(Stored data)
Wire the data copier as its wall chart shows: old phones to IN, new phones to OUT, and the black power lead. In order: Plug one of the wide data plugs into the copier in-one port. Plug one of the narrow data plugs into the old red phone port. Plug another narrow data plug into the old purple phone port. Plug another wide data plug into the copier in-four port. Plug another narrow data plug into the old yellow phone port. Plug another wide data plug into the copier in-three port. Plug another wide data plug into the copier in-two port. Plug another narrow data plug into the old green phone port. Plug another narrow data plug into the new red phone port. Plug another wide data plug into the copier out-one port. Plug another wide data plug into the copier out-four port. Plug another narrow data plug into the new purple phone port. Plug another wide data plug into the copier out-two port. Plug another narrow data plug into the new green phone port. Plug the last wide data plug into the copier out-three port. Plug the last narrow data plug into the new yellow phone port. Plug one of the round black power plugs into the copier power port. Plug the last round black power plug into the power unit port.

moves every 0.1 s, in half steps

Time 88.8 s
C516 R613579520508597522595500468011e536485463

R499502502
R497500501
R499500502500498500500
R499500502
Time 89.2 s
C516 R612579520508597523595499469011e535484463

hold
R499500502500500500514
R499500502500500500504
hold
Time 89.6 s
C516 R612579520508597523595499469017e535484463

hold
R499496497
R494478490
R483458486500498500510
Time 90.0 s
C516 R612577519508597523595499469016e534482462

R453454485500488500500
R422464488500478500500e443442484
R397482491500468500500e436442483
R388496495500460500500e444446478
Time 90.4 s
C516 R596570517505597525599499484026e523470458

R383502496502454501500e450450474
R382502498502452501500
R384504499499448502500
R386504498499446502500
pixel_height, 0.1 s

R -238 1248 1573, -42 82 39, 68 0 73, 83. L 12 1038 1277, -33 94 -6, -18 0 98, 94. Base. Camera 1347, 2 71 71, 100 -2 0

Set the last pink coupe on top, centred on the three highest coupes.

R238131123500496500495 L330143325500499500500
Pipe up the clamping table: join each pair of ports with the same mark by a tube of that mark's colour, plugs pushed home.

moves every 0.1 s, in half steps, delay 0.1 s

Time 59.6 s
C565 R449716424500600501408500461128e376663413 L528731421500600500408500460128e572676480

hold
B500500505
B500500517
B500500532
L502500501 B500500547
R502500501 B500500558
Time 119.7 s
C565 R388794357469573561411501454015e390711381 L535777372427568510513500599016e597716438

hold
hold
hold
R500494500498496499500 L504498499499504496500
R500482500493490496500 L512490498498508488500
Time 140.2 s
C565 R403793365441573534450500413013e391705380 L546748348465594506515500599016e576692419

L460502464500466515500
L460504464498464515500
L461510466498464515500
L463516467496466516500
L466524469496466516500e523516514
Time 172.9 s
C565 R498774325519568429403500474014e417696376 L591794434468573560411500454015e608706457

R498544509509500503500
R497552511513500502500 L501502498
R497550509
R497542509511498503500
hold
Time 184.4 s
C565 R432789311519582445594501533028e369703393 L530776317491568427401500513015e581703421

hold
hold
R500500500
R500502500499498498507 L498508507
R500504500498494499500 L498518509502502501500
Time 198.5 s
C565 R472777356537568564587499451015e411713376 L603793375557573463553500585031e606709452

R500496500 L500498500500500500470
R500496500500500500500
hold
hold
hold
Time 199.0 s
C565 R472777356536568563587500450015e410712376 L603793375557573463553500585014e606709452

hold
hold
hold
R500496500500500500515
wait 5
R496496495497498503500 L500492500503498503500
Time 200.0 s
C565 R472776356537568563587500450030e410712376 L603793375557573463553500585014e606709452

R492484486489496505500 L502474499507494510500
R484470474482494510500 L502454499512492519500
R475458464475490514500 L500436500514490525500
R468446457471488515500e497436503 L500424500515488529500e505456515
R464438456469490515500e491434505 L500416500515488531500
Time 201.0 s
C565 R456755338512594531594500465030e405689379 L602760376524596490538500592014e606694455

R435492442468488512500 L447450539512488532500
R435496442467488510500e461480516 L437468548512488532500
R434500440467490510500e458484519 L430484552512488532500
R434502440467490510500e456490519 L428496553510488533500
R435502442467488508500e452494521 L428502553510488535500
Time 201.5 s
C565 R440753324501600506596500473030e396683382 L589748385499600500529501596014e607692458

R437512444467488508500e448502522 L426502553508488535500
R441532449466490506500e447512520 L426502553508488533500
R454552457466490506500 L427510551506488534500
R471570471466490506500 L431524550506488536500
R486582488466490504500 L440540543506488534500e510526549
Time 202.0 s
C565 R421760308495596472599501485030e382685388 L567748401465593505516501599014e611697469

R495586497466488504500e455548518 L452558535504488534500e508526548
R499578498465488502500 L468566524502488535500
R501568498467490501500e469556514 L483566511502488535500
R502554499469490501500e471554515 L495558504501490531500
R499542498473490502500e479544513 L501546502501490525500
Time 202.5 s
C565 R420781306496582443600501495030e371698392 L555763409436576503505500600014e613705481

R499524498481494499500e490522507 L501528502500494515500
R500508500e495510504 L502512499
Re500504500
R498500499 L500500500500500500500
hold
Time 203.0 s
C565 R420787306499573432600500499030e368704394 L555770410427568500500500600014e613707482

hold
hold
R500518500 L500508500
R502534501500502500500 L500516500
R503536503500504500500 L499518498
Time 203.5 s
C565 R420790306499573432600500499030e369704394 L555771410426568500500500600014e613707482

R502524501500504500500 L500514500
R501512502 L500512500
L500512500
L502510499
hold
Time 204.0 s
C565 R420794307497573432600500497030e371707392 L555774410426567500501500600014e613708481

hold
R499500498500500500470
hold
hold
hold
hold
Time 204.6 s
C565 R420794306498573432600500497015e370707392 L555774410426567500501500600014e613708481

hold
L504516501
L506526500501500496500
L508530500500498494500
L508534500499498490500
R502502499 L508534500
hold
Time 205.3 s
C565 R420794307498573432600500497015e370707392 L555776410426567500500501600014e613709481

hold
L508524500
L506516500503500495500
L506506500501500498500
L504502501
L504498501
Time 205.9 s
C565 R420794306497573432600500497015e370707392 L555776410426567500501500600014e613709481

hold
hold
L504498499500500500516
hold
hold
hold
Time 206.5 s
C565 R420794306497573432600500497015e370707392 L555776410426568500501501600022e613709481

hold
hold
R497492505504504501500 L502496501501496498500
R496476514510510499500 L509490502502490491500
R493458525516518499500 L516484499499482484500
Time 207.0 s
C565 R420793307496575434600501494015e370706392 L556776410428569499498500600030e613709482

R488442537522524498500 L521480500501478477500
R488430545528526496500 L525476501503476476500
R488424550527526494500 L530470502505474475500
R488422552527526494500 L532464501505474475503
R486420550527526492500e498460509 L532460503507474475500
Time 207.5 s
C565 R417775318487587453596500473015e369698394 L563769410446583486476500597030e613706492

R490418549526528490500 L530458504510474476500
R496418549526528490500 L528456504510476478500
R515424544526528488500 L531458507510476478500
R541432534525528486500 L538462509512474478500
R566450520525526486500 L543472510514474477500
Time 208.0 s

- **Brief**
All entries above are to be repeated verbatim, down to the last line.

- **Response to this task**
Wire the data copier as its wall chart shows: old phones to IN, new phones to OUT, and the black power lead. In order: Plug one of the wide data plugs into the copier in-one port. Plug one of the narrow data plugs into the old red phone port. Plug another narrow data plug into the old purple phone port. Plug another wide data plug into the copier in-four port. Plug another narrow data plug into the old yellow phone port. Plug another wide data plug into the copier in-three port. Plug another wide data plug into the copier in-two port. Plug another narrow data plug into the old green phone port. Plug another narrow data plug into the new red phone port. Plug another wide data plug into the copier out-one port. Plug another wide data plug into the copier out-four port. Plug another narrow data plug into the new purple phone port. Plug another wide data plug into the copier out-two port. Plug another narrow data plug into the new green phone port. Plug the last wide data plug into the copier out-three port. Plug the last narrow data plug into the new yellow phone port. Plug one of the round black power plugs into the copier power port. Plug the last round black power plug into the power unit port.

moves every 0.1 s, in half steps

Time 88.8 s
C516 R613579520508597522595500468011e536485463

R499502502
R497500501
R499500502500498500500
R499500502
Time 89.2 s
C516 R612579520508597523595499469011e535484463

hold
R499500502500500500514
R499500502500500500504
hold
Time 89.6 s
C516 R612579520508597523595499469017e535484463

hold
R499496497
R494478490
R483458486500498500510
Time 90.0 s
C516 R612577519508597523595499469016e534482462

R453454485500488500500
R422464488500478500500e443442484
R397482491500468500500e436442483
R388496495500460500500e444446478
Time 90.4 s
C516 R596570517505597525599499484026e523470458

R383502496502454501500e450450474
R382502498502452501500
R384504499499448502500
R386504498499446502500
pixel_height, 0.1 s

R -238 1248 1573, -42 82 39, 68 0 73, 83. L 12 1038 1277, -33 94 -6, -18 0 98, 94. Base. Camera 1347, 2 71 71, 100 -2 0

Set the last pink coupe on top, centred on the three highest coupes.

R238131123500496500495 L330143325500499500500
Pipe up the clamping table: join each pair of ports with the same mark by a tube of that mark's colour, plugs pushed home.

moves every 0.1 s, in half steps, delay 0.1 s

Time 59.6 s
C565 R449716424500600501408500461128e376663413 L528731421500600500408500460128e572676480

hold
B500500505
B500500517
B500500532
L502500501 B500500547
R502500501 B500500558
Time 119.7 s
C565 R388794357469573561411501454015e390711381 L535777372427568510513500599016e597716438

hold
hold
hold
R500494500498496499500 L504498499499504496500
R500482500493490496500 L512490498498508488500
Time 140.2 s
C565 R403793365441573534450500413013e391705380 L546748348465594506515500599016e576692419

L460502464500466515500
L460504464498464515500
L461510466498464515500
L463516467496466516500
L466524469496466516500e523516514
Time 172.9 s
C565 R498774325519568429403500474014e417696376 L591794434468573560411500454015e608706457

R498544509509500503500
R497552511513500502500 L501502498
R497550509
R497542509511498503500
hold
Time 184.4 s
C565 R432789311519582445594501533028e369703393 L530776317491568427401500513015e581703421

hold
hold
R500500500
R500502500499498498507 L498508507
R500504500498494499500 L498518509502502501500
Time 198.5 s
C565 R472777356537568564587499451015e411713376 L603793375557573463553500585031e606709452

R500496500 L500498500500500500470
R500496500500500500500
hold
hold
hold
Time 199.0 s
C565 R472777356536568563587500450015e410712376 L603793375557573463553500585014e606709452

hold
hold
hold
R500496500500500500515
wait 5
R496496495497498503500 L500492500503498503500
Time 200.0 s
C565 R472776356537568563587500450030e410712376 L603793375557573463553500585014e606709452

R492484486489496505500 L502474499507494510500
R484470474482494510500 L502454499512492519500
R475458464475490514500 L500436500514490525500
R468446457471488515500e497436503 L500424500515488529500e505456515
R464438456469490515500e491434505 L500416500515488531500
Time 201.0 s
C565 R456755338512594531594500465030e405689379 L602760376524596490538500592014e606694455

R435492442468488512500 L447450539512488532500
R435496442467488510500e461480516 L437468548512488532500
R434500440467490510500e458484519 L430484552512488532500
R434502440467490510500e456490519 L428496553510488533500
R435502442467488508500e452494521 L428502553510488535500
Time 201.5 s
C565 R440753324501600506596500473030e396683382 L589748385499600500529501596014e607692458

R437512444467488508500e448502522 L426502553508488535500
R441532449466490506500e447512520 L426502553508488533500
R454552457466490506500 L427510551506488534500
R471570471466490506500 L431524550506488536500
R486582488466490504500 L440540543506488534500e510526549
Time 202.0 s
C565 R421760308495596472599501485030e382685388 L567748401465593505516501599014e611697469

R495586497466488504500e455548518 L452558535504488534500e508526548
R499578498465488502500 L468566524502488535500
R501568498467490501500e469556514 L483566511502488535500
R502554499469490501500e471554515 L495558504501490531500
R499542498473490502500e479544513 L501546502501490525500
Time 202.5 s
C565 R420781306496582443600501495030e371698392 L555763409436576503505500600014e613705481

R499524498481494499500e490522507 L501528502500494515500
R500508500e495510504 L502512499
Re500504500
R498500499 L500500500500500500500
hold
Time 203.0 s
C565 R420787306499573432600500499030e368704394 L555770410427568500500500600014e613707482

hold
hold
R500518500 L500508500
R502534501500502500500 L500516500
R503536503500504500500 L499518498
Time 203.5 s
C565 R420790306499573432600500499030e369704394 L555771410426568500500500600014e613707482

R502524501500504500500 L500514500
R501512502 L500512500
L500512500
L502510499
hold
Time 204.0 s
C565 R420794307497573432600500497030e371707392 L555774410426567500501500600014e613708481

hold
R499500498500500500470
hold
hold
hold
hold
Time 204.6 s
C565 R420794306498573432600500497015e370707392 L555774410426567500501500600014e613708481

hold
L504516501
L506526500501500496500
L508530500500498494500
L508534500499498490500
R502502499 L508534500
hold
Time 205.3 s
C565 R420794307498573432600500497015e370707392 L555776410426567500500501600014e613709481

hold
L508524500
L506516500503500495500
L506506500501500498500
L504502501
L504498501
Time 205.9 s
C565 R420794306497573432600500497015e370707392 L555776410426567500501500600014e613709481

hold
hold
L504498499500500500516
hold
hold
hold
Time 206.5 s
C565 R420794306497573432600500497015e370707392 L555776410426568500501501600022e613709481

hold
hold
R497492505504504501500 L502496501501496498500
R496476514510510499500 L509490502502490491500
R493458525516518499500 L516484499499482484500
Time 207.0 s
C565 R420793307496575434600501494015e370706392 L556776410428569499498500600030e613709482

R488442537522524498500 L521480500501478477500
R488430545528526496500 L525476501503476476500
R488424550527526494500 L530470502505474475500
R488422552527526494500 L532464501505474475503
R486420550527526492500e498460509 L532460503507474475500
Time 207.5 s
C565 R417775318487587453596500473015e369698394 L563769410446583486476500597030e613706492

R490418549526528490500 L530458504510474476500
R496418549526528490500 L528456504510476478500
R515424544526528488500 L531458507510476478500
R541432534525528486500 L538462509512474478500
R566450520525526486500 L543472510514474477500
Time 208.0 s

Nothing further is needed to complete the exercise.